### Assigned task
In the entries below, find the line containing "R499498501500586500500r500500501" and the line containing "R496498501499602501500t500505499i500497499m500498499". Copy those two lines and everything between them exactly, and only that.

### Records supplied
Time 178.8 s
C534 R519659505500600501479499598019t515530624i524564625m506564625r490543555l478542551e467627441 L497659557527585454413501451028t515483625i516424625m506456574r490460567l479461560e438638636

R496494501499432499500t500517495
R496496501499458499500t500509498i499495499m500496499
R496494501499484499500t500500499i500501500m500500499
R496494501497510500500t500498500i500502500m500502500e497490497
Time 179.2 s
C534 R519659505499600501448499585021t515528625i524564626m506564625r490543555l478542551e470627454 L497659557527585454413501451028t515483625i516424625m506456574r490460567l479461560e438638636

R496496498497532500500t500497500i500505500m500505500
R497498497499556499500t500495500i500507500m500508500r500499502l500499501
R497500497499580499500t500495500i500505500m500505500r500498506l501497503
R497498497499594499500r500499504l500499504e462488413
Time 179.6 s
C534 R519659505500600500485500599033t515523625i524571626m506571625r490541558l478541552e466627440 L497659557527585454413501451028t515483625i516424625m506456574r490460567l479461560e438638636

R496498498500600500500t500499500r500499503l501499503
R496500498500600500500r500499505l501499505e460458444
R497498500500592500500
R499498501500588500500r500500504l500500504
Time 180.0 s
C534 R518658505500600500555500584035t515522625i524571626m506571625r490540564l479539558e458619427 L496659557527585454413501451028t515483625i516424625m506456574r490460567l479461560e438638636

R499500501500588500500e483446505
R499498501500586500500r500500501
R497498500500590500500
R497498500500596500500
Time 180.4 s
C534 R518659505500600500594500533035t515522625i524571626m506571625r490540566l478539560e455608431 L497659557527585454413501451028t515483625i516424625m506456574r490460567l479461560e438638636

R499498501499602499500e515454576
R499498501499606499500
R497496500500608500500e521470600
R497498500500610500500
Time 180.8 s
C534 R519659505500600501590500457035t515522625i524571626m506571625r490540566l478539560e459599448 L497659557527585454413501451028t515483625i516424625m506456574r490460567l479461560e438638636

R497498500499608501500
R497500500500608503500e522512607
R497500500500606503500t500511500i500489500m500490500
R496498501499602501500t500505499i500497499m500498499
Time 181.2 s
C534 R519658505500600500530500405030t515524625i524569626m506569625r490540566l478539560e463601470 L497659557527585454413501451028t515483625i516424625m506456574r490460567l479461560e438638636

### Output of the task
R499498501500586500500r500500501
R497498500500590500500
R497498500500596500500
Time 180.4 s
C534 R518659505500600500594500533035t515522625i524571626m506571625r490540566l478539560e455608431 L497659557527585454413501451028t515483625i516424625m506456574r490460567l479461560e438638636

R499498501499602499500e515454576
R499498501499606499500
R497496500500608500500e521470600
R497498500500610500500
Time 180.8 s
C534 R519659505500600501590500457035t515522625i524571626m506571625r490540566l478539560e459599448 L497659557527585454413501451028t515483625i516424625m506456574r490460567l479461560e438638636

R497498500499608501500
R497500500500608503500e522512607
R497500500500606503500t500511500i500489500m500490500
R496498501499602501500t500505499i500497499m500498499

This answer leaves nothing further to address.